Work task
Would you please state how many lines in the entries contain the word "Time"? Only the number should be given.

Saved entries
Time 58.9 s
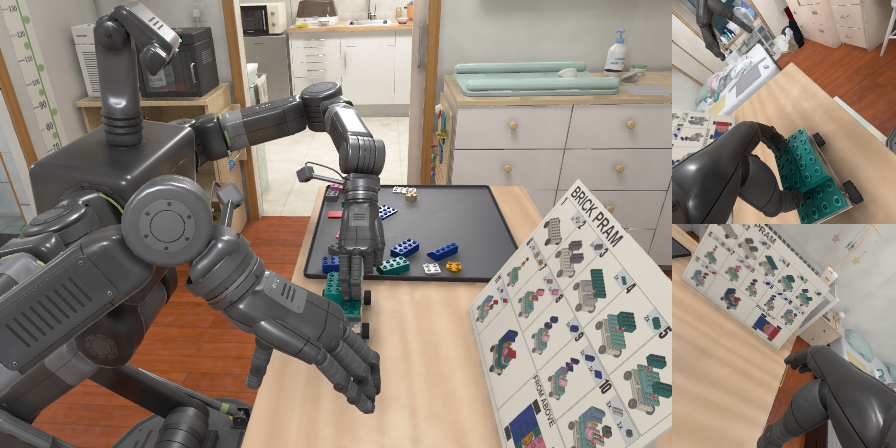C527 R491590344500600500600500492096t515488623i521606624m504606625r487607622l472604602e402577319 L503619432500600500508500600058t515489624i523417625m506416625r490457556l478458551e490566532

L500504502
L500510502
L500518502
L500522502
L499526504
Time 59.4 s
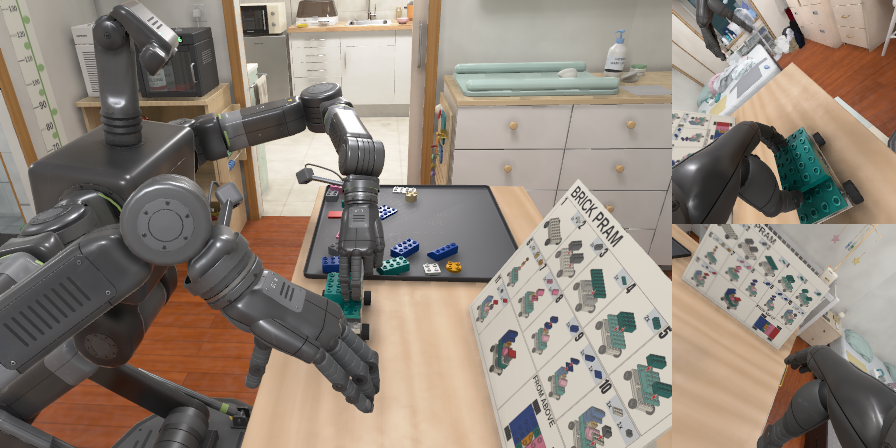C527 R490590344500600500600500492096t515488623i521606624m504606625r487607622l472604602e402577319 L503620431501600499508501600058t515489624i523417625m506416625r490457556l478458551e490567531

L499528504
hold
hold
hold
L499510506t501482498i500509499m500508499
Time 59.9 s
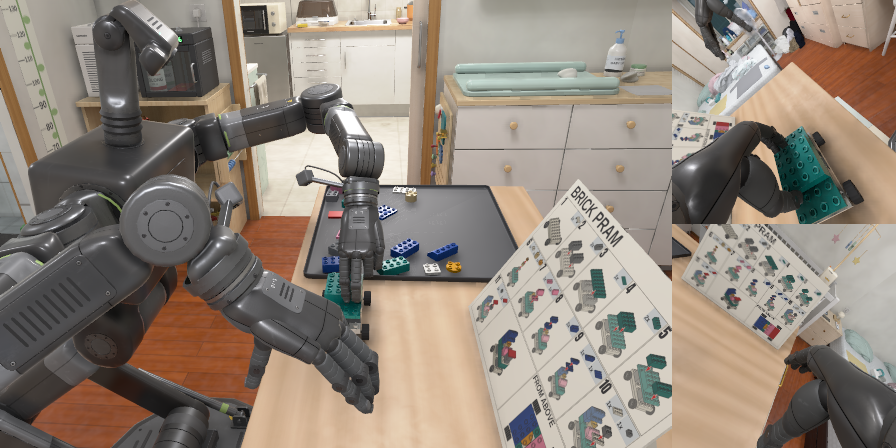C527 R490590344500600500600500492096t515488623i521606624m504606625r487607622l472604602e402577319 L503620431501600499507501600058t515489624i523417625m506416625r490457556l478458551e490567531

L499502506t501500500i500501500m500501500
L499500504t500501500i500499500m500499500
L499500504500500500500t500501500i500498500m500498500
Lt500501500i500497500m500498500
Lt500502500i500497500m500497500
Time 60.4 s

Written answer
4